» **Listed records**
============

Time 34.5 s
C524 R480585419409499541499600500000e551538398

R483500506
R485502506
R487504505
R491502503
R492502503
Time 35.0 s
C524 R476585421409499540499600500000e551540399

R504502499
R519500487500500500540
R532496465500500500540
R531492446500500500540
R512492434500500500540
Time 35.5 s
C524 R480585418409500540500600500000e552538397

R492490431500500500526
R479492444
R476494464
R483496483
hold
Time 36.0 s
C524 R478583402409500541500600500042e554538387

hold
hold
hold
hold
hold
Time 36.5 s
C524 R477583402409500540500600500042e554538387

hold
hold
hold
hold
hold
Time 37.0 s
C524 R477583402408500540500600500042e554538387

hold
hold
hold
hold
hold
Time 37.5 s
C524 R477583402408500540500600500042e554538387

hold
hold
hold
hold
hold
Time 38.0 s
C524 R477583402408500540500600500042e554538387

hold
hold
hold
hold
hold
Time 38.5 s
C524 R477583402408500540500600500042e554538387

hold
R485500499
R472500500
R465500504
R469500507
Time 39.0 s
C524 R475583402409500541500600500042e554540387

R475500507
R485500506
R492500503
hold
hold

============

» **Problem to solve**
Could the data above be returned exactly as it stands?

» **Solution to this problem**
Time 34.5 s
C524 R480585419409499541499600500000e551538398

R483500506
R485502506
R487504505
R491502503
R492502503
Time 35.0 s
C524 R476585421409499540499600500000e551540399

R504502499
R519500487500500500540
R532496465500500500540
R531492446500500500540
R512492434500500500540
Time 35.5 s
C524 R480585418409500540500600500000e552538397

R492490431500500500526
R479492444
R476494464
R483496483
hold
Time 36.0 s
C524 R478583402409500541500600500042e554538387

hold
hold
hold
hold
hold
Time 36.5 s
C524 R477583402409500540500600500042e554538387

hold
hold
hold
hold
hold
Time 37.0 s
C524 R477583402408500540500600500042e554538387

hold
hold
hold
hold
hold
Time 37.5 s
C524 R477583402408500540500600500042e554538387

hold
hold
hold
hold
hold
Time 38.0 s
C524 R477583402408500540500600500042e554538387

hold
hold
hold
hold
hold
Time 38.5 s
C524 R477583402408500540500600500042e554538387

hold
R485500499
R472500500
R465500504
R469500507
Time 39.0 s
C524 R475583402409500541500600500042e554540387

R475500507
R485500506
R492500503
hold
hold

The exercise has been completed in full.